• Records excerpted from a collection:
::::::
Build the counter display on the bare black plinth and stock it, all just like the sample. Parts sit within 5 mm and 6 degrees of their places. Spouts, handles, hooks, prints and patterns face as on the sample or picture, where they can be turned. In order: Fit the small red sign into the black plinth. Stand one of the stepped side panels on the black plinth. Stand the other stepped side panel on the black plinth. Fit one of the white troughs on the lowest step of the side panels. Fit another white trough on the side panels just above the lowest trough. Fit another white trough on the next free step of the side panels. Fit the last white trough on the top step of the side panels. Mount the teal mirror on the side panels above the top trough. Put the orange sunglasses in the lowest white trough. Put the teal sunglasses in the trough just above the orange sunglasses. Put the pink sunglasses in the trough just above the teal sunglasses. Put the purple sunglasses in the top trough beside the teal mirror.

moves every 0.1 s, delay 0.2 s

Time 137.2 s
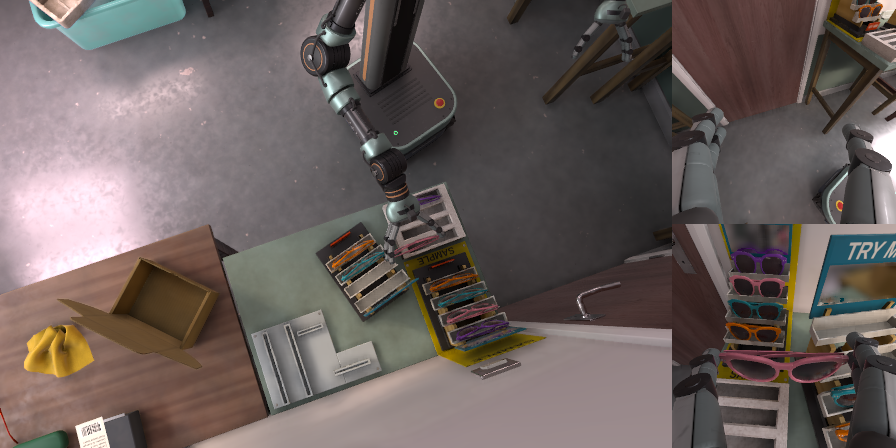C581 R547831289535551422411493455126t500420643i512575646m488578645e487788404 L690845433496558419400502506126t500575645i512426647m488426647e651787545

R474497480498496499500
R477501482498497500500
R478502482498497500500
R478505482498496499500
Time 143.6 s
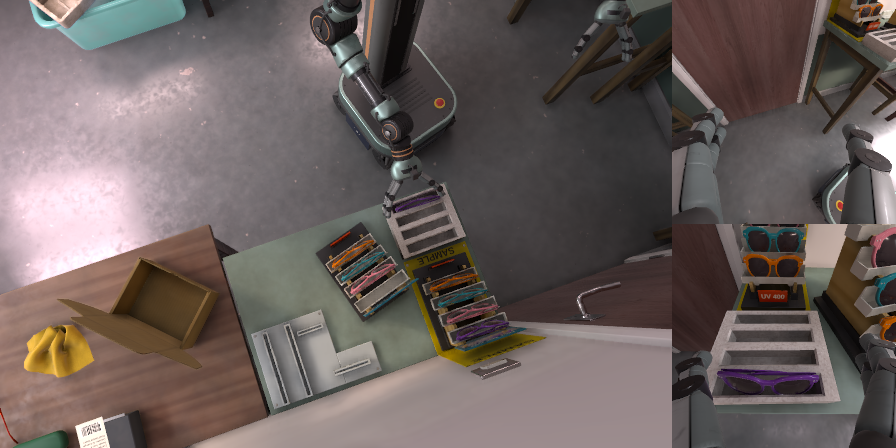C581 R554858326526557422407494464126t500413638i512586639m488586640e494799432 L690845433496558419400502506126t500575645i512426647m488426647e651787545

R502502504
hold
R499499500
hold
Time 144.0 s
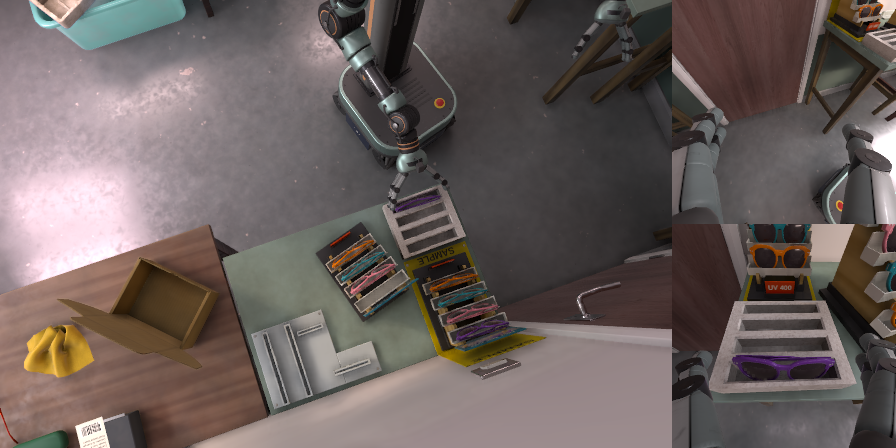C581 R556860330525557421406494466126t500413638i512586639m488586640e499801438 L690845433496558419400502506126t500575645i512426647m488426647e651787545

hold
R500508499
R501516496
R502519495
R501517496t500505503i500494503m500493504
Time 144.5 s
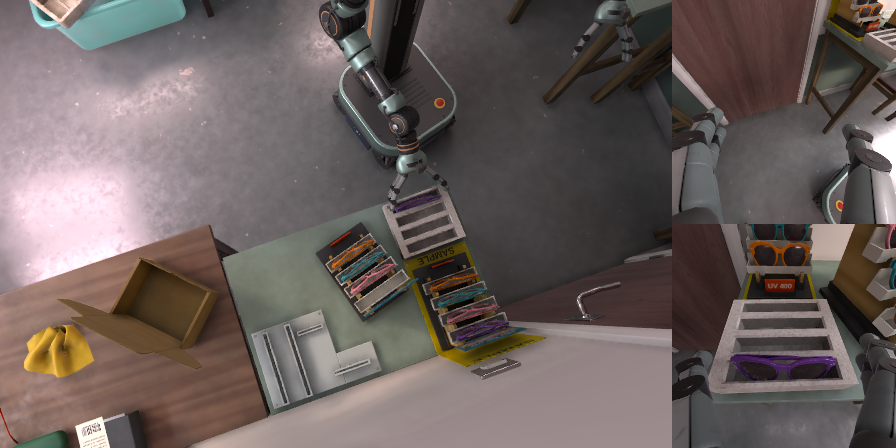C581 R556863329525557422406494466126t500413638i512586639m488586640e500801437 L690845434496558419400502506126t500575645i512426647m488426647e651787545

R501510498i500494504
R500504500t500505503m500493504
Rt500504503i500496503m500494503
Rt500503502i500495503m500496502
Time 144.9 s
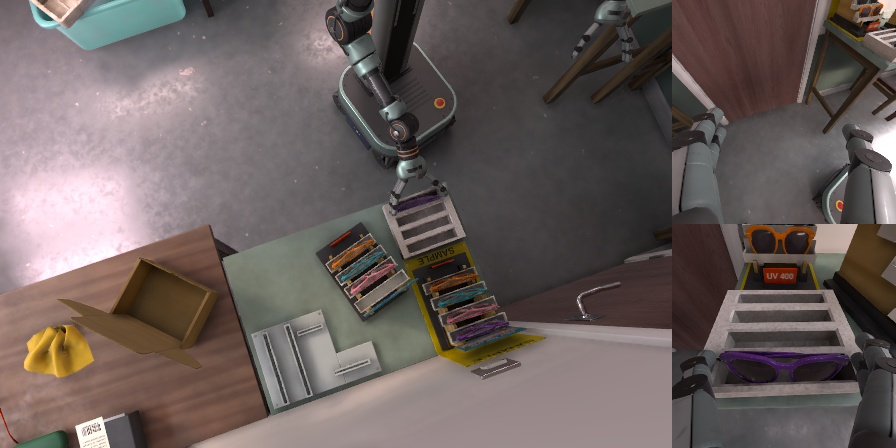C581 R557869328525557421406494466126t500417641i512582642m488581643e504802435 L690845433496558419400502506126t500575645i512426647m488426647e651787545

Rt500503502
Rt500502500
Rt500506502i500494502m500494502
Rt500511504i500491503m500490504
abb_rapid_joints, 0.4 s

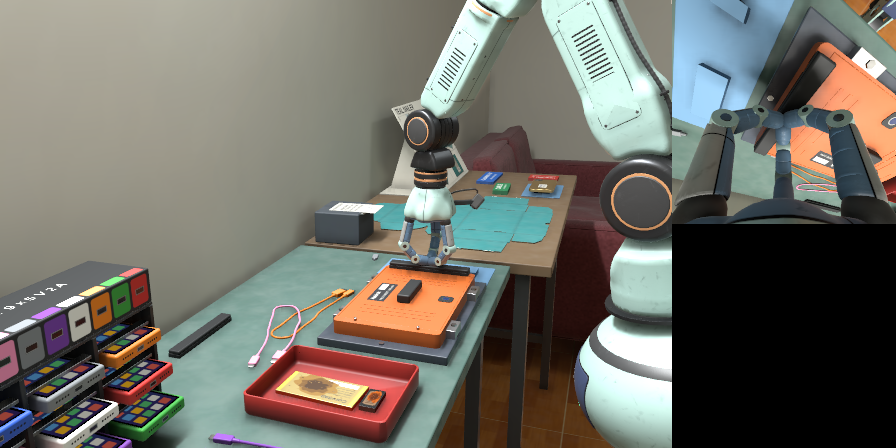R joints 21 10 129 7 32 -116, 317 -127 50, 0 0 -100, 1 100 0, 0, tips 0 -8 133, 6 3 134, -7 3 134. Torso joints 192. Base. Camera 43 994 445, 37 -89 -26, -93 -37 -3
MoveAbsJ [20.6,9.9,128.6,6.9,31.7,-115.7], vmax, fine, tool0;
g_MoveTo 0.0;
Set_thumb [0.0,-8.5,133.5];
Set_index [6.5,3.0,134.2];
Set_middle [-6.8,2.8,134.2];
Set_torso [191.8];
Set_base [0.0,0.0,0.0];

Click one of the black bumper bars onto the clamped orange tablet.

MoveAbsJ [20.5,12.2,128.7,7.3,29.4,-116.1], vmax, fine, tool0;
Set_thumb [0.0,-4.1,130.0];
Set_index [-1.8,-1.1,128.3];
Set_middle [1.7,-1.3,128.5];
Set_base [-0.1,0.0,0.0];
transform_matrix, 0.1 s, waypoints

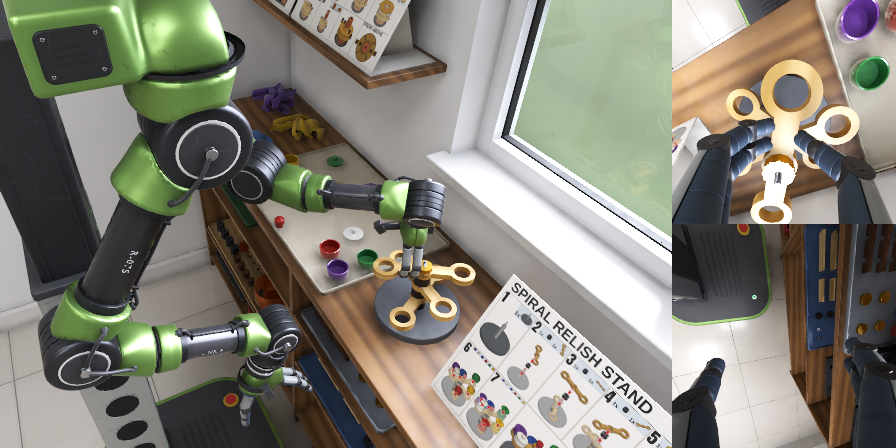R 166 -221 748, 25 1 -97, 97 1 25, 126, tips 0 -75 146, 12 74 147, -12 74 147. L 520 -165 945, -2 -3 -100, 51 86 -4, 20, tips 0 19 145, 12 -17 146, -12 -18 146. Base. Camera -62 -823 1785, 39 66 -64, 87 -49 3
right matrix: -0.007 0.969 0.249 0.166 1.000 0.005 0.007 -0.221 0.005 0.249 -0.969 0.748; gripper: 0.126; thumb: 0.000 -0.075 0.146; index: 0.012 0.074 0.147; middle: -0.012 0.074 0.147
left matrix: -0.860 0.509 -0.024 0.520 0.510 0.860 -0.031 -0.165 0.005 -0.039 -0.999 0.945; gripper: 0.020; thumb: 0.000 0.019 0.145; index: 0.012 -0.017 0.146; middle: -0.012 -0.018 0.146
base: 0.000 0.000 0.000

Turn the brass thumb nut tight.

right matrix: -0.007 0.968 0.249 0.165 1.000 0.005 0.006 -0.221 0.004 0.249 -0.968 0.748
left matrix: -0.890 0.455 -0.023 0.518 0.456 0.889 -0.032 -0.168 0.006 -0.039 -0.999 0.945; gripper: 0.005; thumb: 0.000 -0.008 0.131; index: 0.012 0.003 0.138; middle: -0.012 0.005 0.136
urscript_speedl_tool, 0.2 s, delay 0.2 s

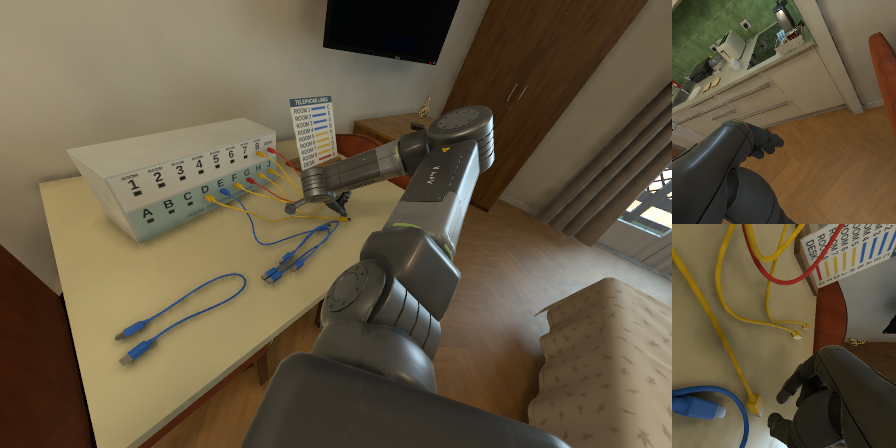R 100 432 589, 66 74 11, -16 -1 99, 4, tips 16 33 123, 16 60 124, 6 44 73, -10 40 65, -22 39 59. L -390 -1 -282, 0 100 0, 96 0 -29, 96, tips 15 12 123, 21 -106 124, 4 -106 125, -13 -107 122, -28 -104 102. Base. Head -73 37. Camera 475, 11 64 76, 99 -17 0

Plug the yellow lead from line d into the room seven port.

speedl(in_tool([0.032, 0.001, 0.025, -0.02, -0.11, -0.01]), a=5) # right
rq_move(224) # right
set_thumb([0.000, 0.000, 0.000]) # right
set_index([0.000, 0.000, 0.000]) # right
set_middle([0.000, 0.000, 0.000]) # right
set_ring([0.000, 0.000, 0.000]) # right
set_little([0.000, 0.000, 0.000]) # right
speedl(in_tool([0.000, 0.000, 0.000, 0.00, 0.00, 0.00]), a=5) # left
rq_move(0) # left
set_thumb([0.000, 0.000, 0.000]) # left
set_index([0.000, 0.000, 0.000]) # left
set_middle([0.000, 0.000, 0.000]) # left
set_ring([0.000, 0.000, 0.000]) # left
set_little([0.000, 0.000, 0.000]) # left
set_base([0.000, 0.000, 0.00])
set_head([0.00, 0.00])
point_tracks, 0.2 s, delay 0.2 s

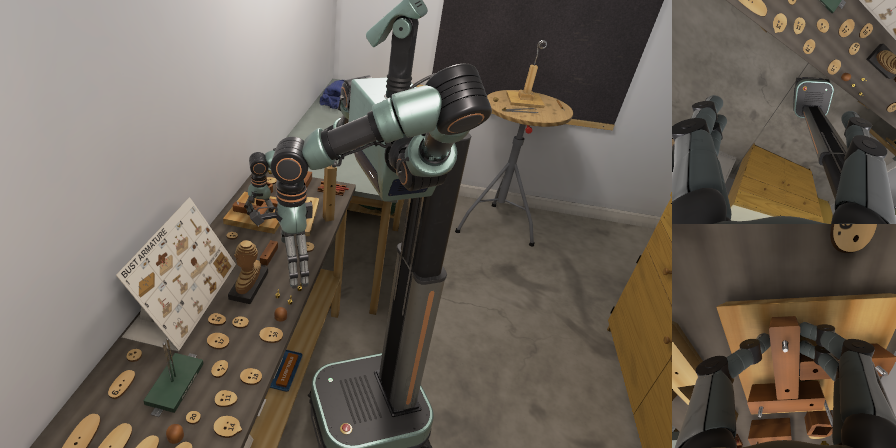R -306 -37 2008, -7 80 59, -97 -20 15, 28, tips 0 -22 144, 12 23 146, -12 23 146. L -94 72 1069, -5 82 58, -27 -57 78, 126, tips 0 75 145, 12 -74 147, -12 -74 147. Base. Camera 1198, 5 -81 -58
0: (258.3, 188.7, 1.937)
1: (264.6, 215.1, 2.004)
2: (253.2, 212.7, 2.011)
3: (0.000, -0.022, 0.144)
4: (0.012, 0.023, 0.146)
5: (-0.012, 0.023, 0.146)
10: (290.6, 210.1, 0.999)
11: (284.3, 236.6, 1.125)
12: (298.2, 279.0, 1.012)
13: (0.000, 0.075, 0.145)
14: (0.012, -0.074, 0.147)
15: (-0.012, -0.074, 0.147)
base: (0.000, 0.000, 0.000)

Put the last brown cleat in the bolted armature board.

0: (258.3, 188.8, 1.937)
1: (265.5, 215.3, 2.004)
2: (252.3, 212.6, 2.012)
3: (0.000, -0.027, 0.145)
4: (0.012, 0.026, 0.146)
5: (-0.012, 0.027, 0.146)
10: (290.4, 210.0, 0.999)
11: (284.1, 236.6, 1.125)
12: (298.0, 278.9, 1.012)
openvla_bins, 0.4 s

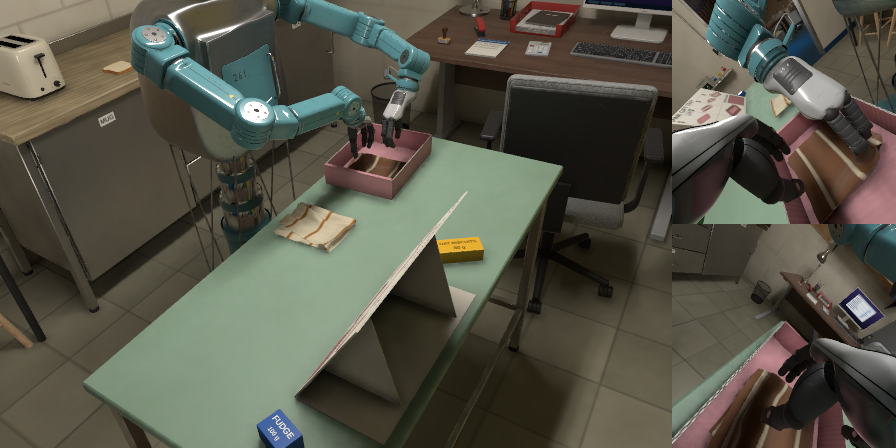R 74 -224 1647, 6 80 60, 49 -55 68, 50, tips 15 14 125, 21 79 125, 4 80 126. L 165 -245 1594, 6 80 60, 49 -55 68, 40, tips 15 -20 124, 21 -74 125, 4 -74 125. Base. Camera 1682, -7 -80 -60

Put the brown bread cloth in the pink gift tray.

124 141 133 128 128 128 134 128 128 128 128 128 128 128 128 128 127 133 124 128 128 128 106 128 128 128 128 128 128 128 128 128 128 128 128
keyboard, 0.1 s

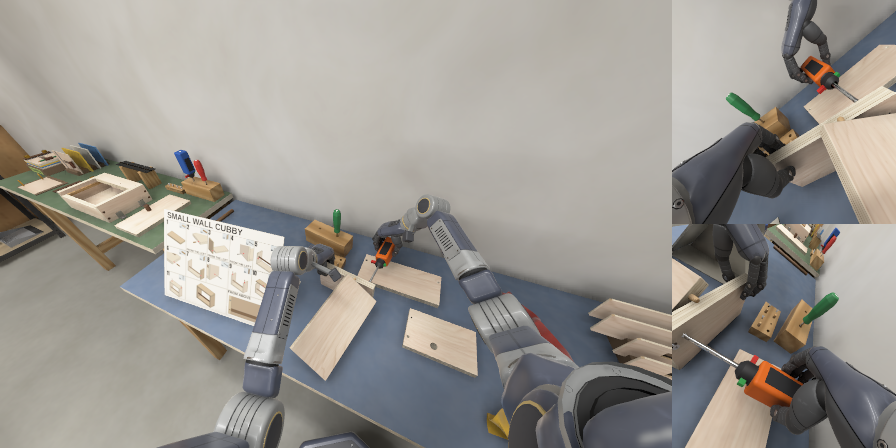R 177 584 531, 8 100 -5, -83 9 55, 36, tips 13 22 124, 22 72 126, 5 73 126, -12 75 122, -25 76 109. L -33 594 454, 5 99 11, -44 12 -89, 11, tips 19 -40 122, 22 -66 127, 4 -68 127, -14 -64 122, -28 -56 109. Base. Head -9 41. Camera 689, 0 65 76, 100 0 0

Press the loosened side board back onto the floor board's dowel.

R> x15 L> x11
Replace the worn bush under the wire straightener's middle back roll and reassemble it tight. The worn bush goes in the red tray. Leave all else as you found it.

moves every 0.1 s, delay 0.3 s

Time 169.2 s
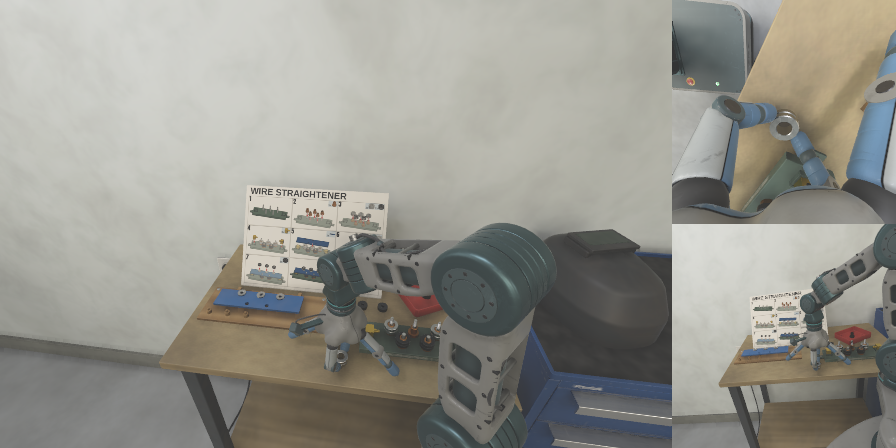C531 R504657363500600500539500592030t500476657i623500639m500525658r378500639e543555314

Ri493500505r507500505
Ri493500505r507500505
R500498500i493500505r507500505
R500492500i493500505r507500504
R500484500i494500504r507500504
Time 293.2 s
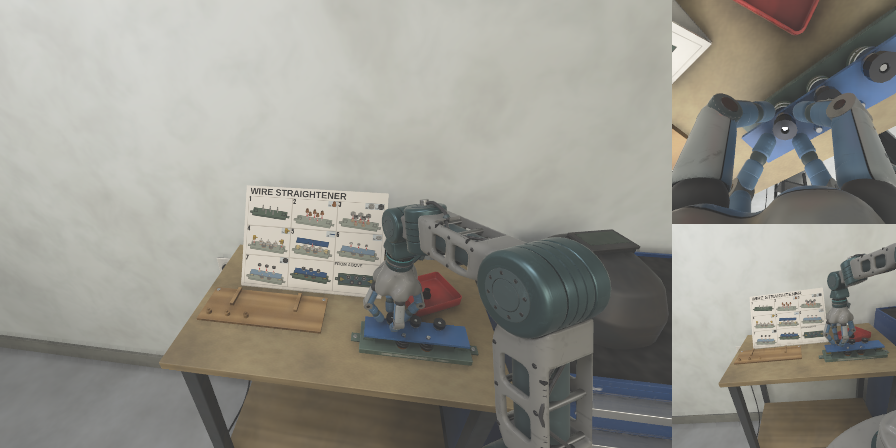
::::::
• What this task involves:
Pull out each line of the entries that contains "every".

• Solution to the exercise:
moves every 0.1 s, delay 0.2 s
moves every 0.1 s, delay 0.3 s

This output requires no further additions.